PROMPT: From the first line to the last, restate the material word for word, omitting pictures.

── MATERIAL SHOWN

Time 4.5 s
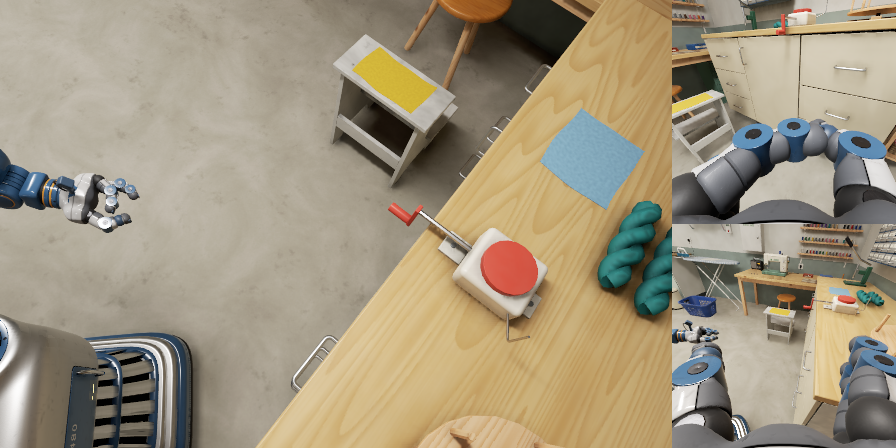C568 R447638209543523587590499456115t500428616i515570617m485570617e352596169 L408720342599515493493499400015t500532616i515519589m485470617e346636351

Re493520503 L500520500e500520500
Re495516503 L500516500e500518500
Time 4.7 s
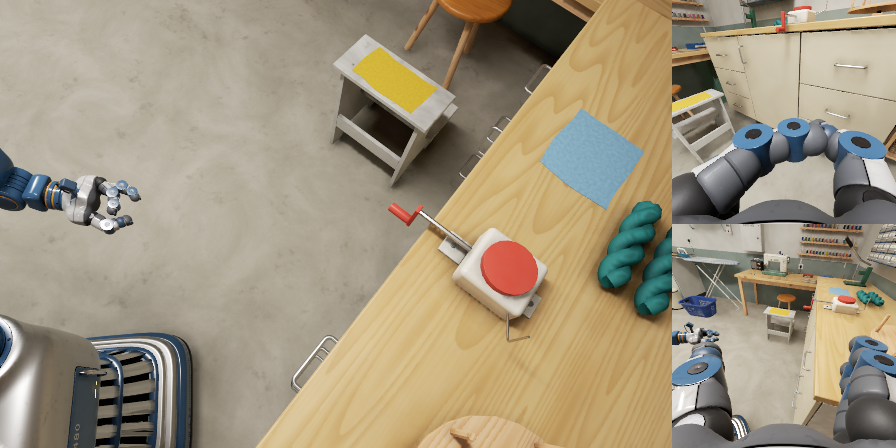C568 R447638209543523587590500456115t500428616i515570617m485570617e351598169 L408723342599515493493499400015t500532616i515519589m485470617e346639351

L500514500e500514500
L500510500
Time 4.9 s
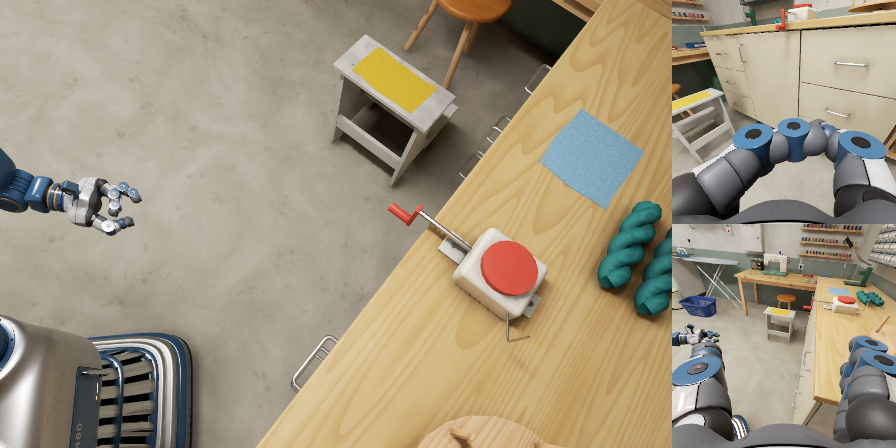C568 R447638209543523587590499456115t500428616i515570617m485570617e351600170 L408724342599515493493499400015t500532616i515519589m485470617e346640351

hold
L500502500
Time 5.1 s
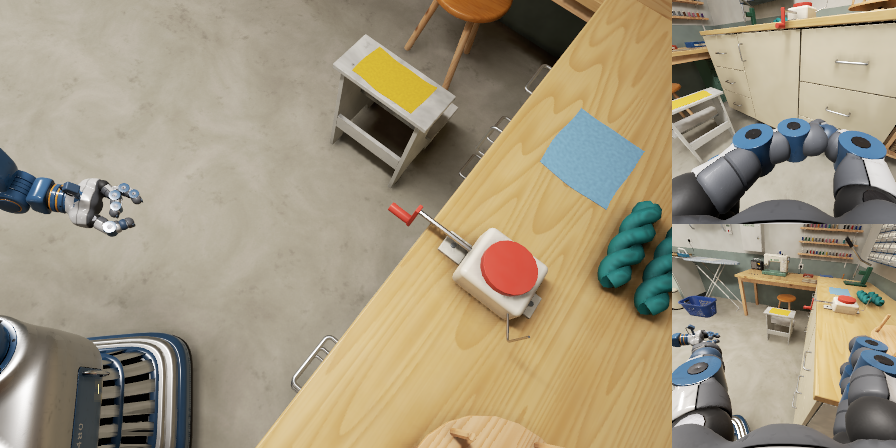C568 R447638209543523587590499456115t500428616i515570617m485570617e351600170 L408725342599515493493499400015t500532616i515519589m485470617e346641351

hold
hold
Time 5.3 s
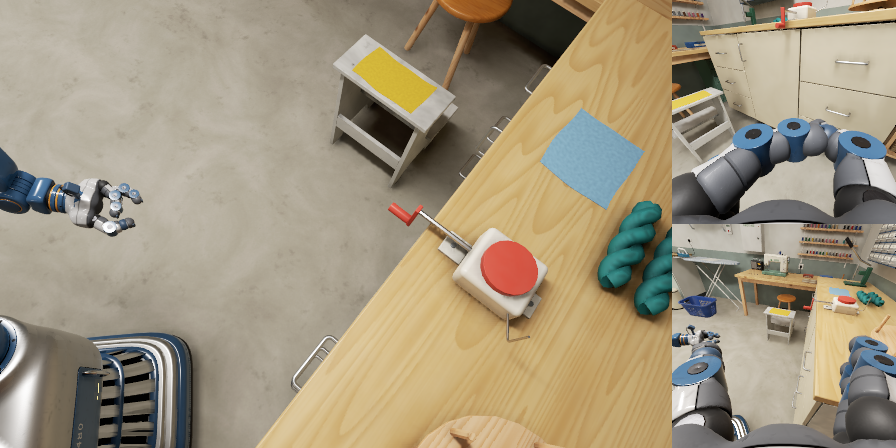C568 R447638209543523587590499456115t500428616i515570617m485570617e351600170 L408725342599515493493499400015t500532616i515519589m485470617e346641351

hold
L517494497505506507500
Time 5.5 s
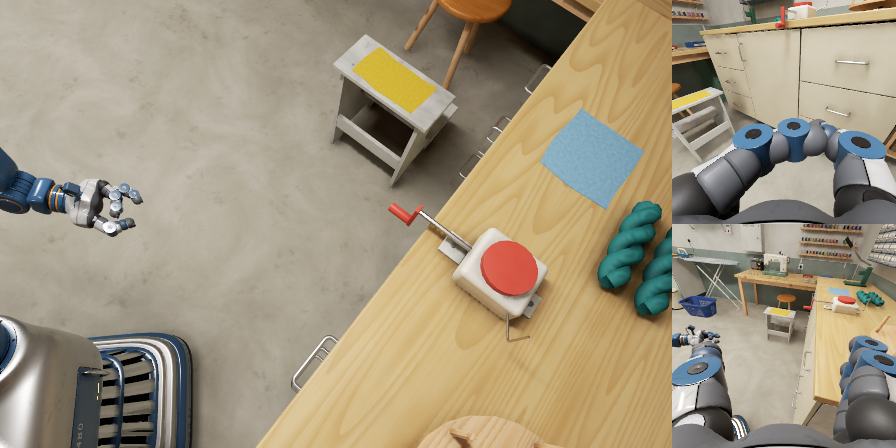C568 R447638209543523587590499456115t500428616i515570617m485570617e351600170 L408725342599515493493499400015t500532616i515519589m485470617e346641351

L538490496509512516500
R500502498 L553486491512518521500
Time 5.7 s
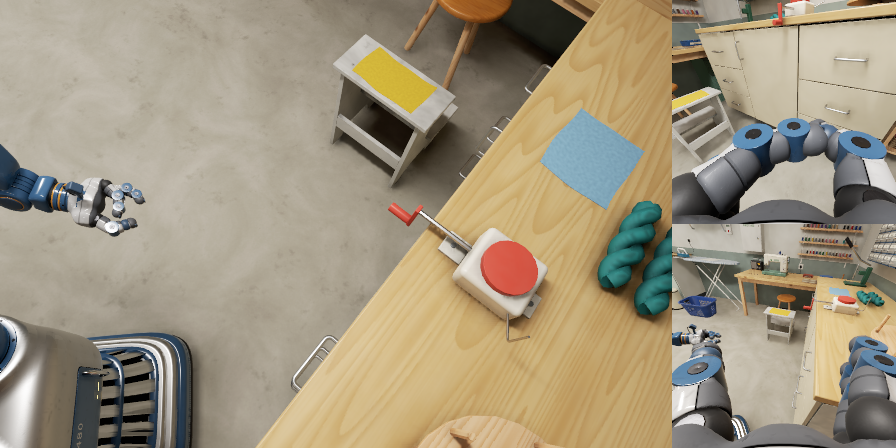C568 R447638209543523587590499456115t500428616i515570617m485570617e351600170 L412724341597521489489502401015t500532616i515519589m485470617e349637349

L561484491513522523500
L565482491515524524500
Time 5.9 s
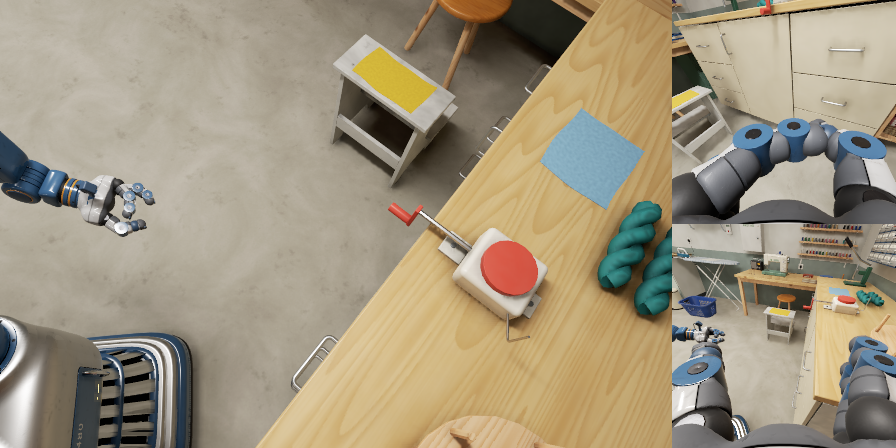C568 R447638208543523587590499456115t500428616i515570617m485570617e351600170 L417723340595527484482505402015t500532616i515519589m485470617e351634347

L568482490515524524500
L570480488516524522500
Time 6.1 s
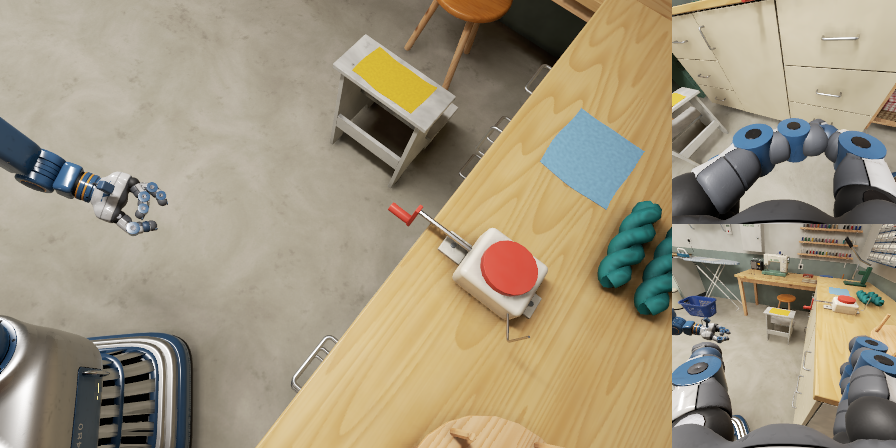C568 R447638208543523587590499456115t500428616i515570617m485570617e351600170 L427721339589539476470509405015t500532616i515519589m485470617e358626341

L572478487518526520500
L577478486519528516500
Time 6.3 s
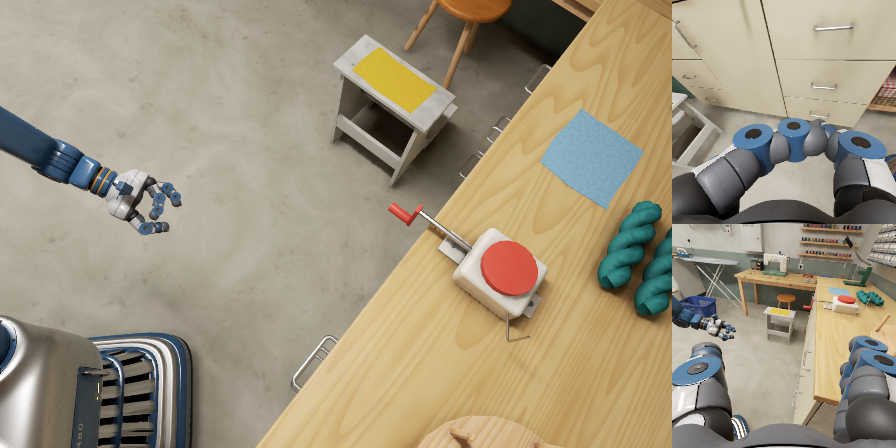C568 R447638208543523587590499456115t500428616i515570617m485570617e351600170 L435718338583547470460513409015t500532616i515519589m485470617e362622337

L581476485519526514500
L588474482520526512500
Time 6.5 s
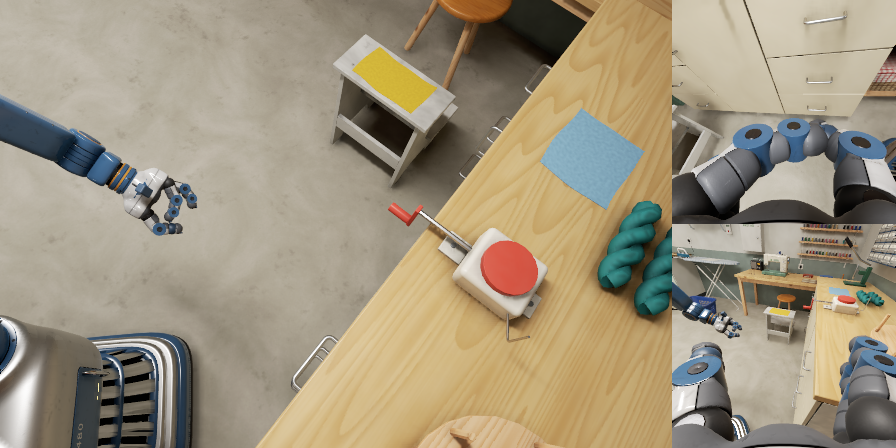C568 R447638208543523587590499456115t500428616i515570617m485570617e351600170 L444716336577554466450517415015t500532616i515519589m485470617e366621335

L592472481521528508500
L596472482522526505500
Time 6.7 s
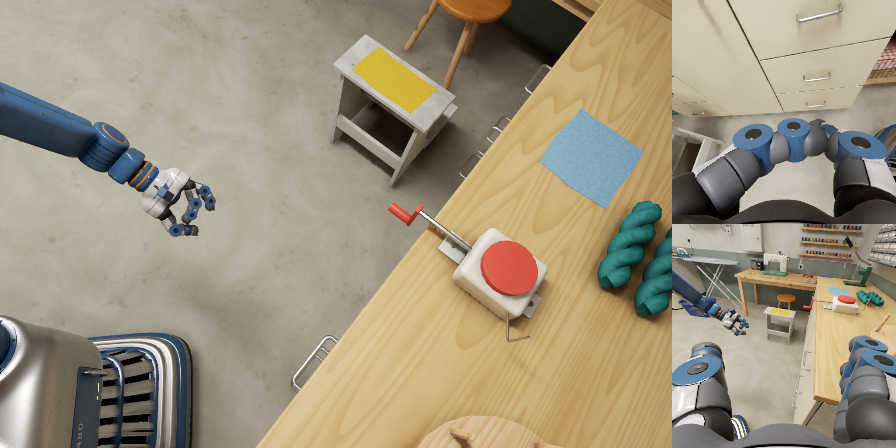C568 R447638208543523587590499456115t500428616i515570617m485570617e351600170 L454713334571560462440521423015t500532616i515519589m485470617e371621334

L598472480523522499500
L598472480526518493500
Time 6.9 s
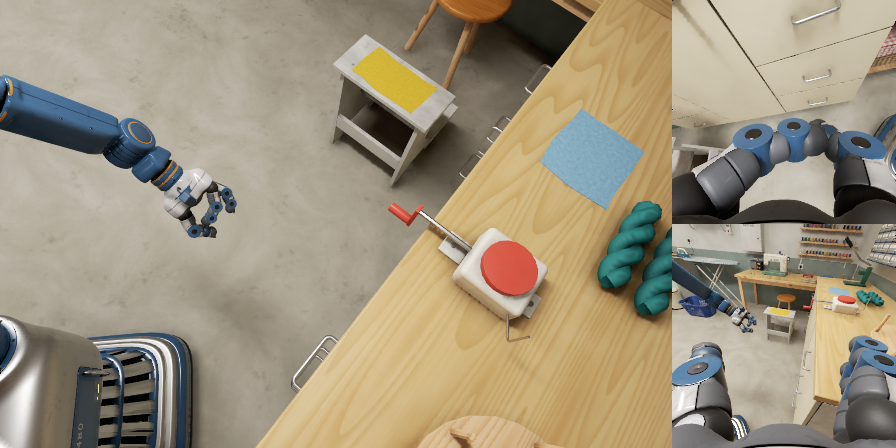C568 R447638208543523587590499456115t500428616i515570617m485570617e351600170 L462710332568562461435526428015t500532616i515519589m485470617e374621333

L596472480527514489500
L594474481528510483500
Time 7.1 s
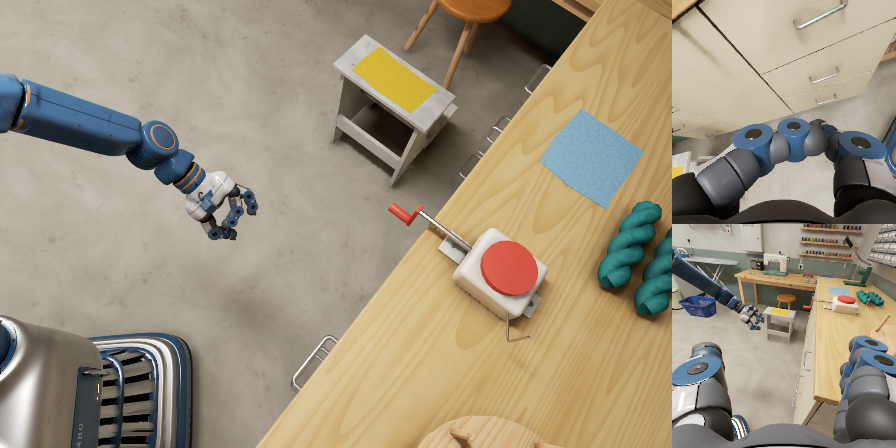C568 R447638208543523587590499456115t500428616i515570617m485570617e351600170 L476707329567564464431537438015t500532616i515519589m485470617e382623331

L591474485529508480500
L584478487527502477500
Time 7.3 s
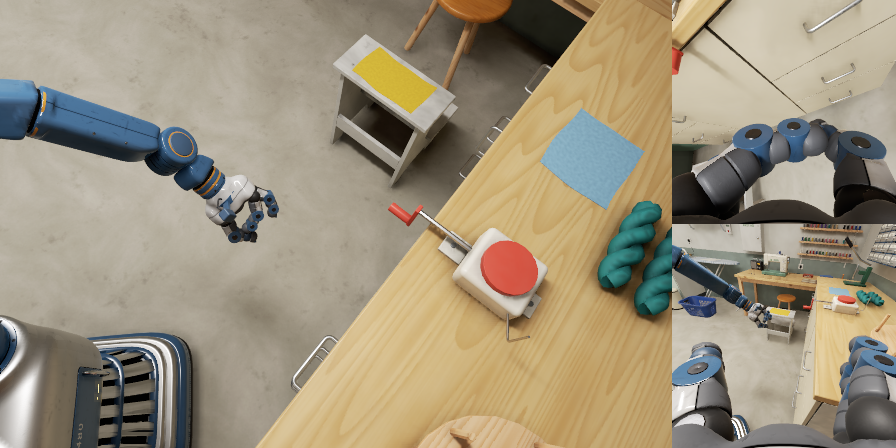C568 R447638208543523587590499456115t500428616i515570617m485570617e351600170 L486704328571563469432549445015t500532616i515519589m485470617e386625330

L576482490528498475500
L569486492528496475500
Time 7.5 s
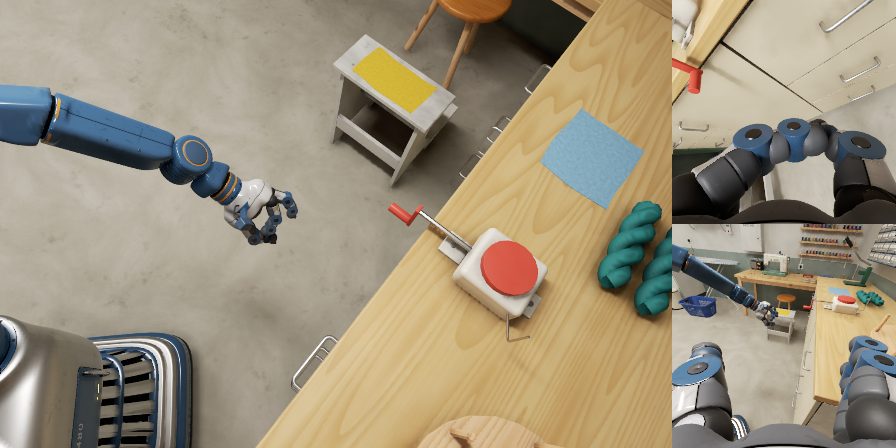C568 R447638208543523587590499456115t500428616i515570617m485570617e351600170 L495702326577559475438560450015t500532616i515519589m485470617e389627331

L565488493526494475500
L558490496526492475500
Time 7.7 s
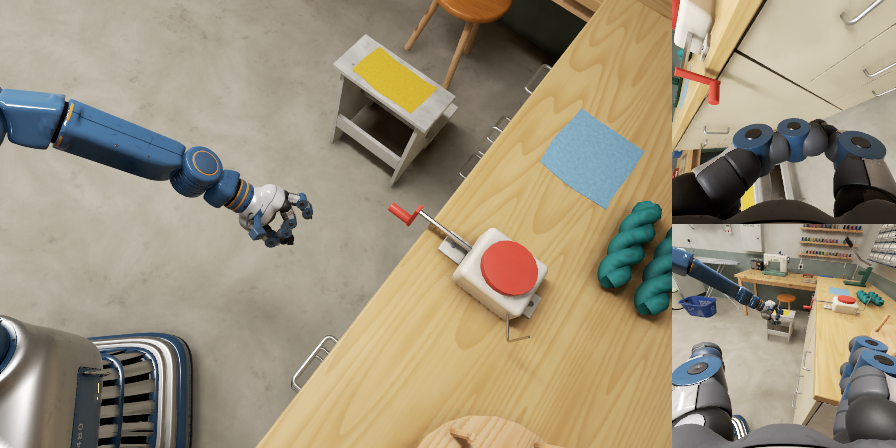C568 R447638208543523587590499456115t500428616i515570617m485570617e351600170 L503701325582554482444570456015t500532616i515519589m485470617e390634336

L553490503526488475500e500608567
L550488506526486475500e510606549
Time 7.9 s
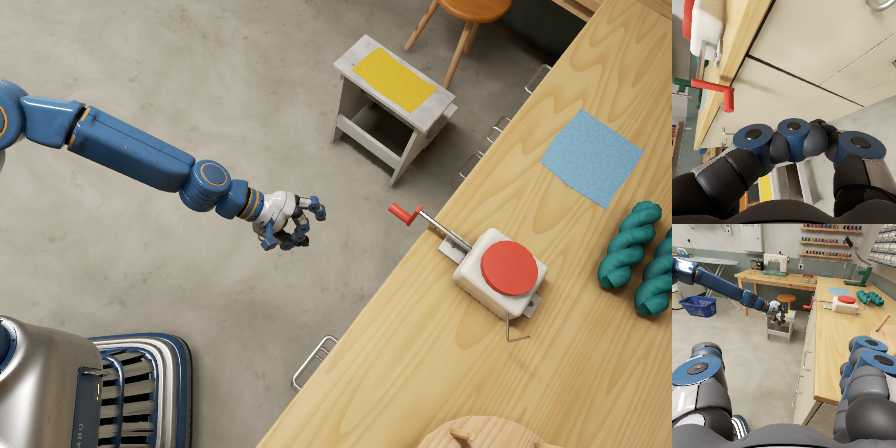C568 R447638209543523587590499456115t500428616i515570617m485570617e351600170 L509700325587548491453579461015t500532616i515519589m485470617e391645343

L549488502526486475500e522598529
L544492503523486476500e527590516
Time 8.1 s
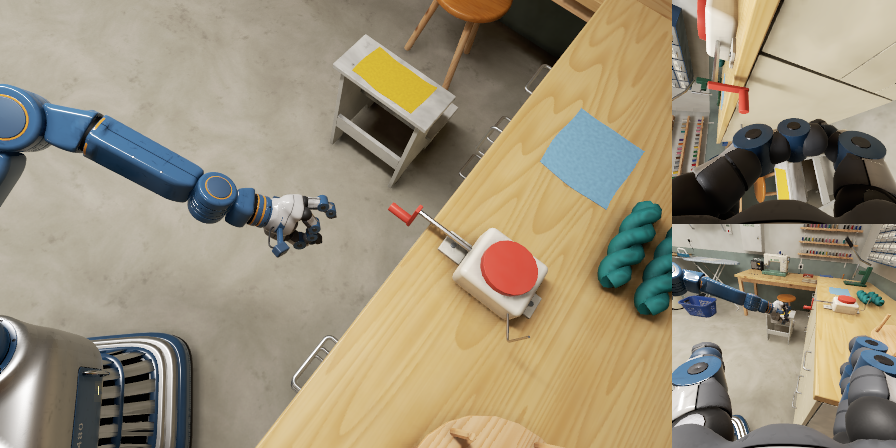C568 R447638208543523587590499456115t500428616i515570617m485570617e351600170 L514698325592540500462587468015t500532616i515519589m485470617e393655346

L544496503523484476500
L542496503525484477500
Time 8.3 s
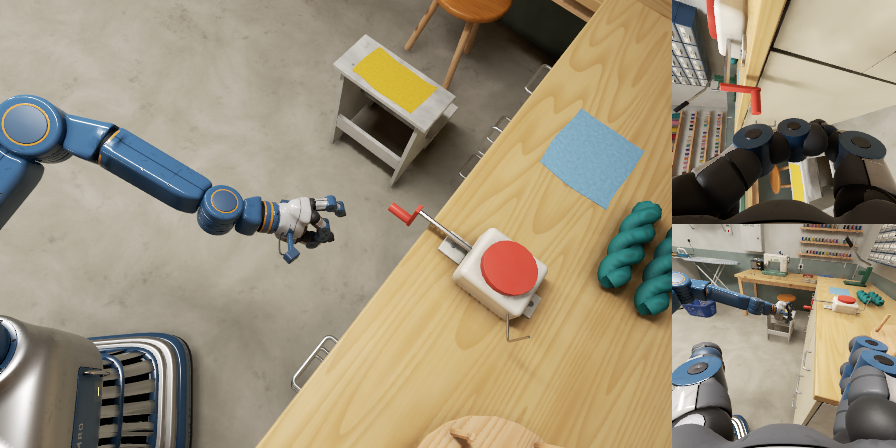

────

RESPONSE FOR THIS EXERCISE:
Time 4.5 s
C568 R447638209543523587590499456115t500428616i515570617m485570617e352596169 L408720342599515493493499400015t500532616i515519589m485470617e346636351

Re493520503 L500520500e500520500
Re495516503 L500516500e500518500
Time 4.7 s
C568 R447638209543523587590500456115t500428616i515570617m485570617e351598169 L408723342599515493493499400015t500532616i515519589m485470617e346639351

L500514500e500514500
L500510500
Time 4.9 s
C568 R447638209543523587590499456115t500428616i515570617m485570617e351600170 L408724342599515493493499400015t500532616i515519589m485470617e346640351

hold
L500502500
Time 5.1 s
C568 R447638209543523587590499456115t500428616i515570617m485570617e351600170 L408725342599515493493499400015t500532616i515519589m485470617e346641351

hold
hold
Time 5.3 s
C568 R447638209543523587590499456115t500428616i515570617m485570617e351600170 L408725342599515493493499400015t500532616i515519589m485470617e346641351

hold
L517494497505506507500
Time 5.5 s
C568 R447638209543523587590499456115t500428616i515570617m485570617e351600170 L408725342599515493493499400015t500532616i515519589m485470617e346641351

L538490496509512516500
R500502498 L553486491512518521500
Time 5.7 s
C568 R447638209543523587590499456115t500428616i515570617m485570617e351600170 L412724341597521489489502401015t500532616i515519589m485470617e349637349

L561484491513522523500
L565482491515524524500
Time 5.9 s
C568 R447638208543523587590499456115t500428616i515570617m485570617e351600170 L417723340595527484482505402015t500532616i515519589m485470617e351634347

L568482490515524524500
L570480488516524522500
Time 6.1 s
C568 R447638208543523587590499456115t500428616i515570617m485570617e351600170 L427721339589539476470509405015t500532616i515519589m485470617e358626341

L572478487518526520500
L577478486519528516500
Time 6.3 s
C568 R447638208543523587590499456115t500428616i515570617m485570617e351600170 L435718338583547470460513409015t500532616i515519589m485470617e362622337

L581476485519526514500
L588474482520526512500
Time 6.5 s
C568 R447638208543523587590499456115t500428616i515570617m485570617e351600170 L444716336577554466450517415015t500532616i515519589m485470617e366621335

L592472481521528508500
L596472482522526505500
Time 6.7 s
C568 R447638208543523587590499456115t500428616i515570617m485570617e351600170 L454713334571560462440521423015t500532616i515519589m485470617e371621334

L598472480523522499500
L598472480526518493500
Time 6.9 s
C568 R447638208543523587590499456115t500428616i515570617m485570617e351600170 L462710332568562461435526428015t500532616i515519589m485470617e374621333

L596472480527514489500
L594474481528510483500
Time 7.1 s
C568 R447638208543523587590499456115t500428616i515570617m485570617e351600170 L476707329567564464431537438015t500532616i515519589m485470617e382623331

L591474485529508480500
L584478487527502477500
Time 7.3 s
C568 R447638208543523587590499456115t500428616i515570617m485570617e351600170 L486704328571563469432549445015t500532616i515519589m485470617e386625330

L576482490528498475500
L569486492528496475500
Time 7.5 s
C568 R447638208543523587590499456115t500428616i515570617m485570617e351600170 L495702326577559475438560450015t500532616i515519589m485470617e389627331

L565488493526494475500
L558490496526492475500
Time 7.7 s
C568 R447638208543523587590499456115t500428616i515570617m485570617e351600170 L503701325582554482444570456015t500532616i515519589m485470617e390634336

L553490503526488475500e500608567
L550488506526486475500e510606549
Time 7.9 s
C568 R447638209543523587590499456115t500428616i515570617m485570617e351600170 L509700325587548491453579461015t500532616i515519589m485470617e391645343

L549488502526486475500e522598529
L544492503523486476500e527590516
Time 8.1 s
C568 R447638208543523587590499456115t500428616i515570617m485570617e351600170 L514698325592540500462587468015t500532616i515519589m485470617e393655346

L544496503523484476500
L542496503525484477500
Time 8.3 s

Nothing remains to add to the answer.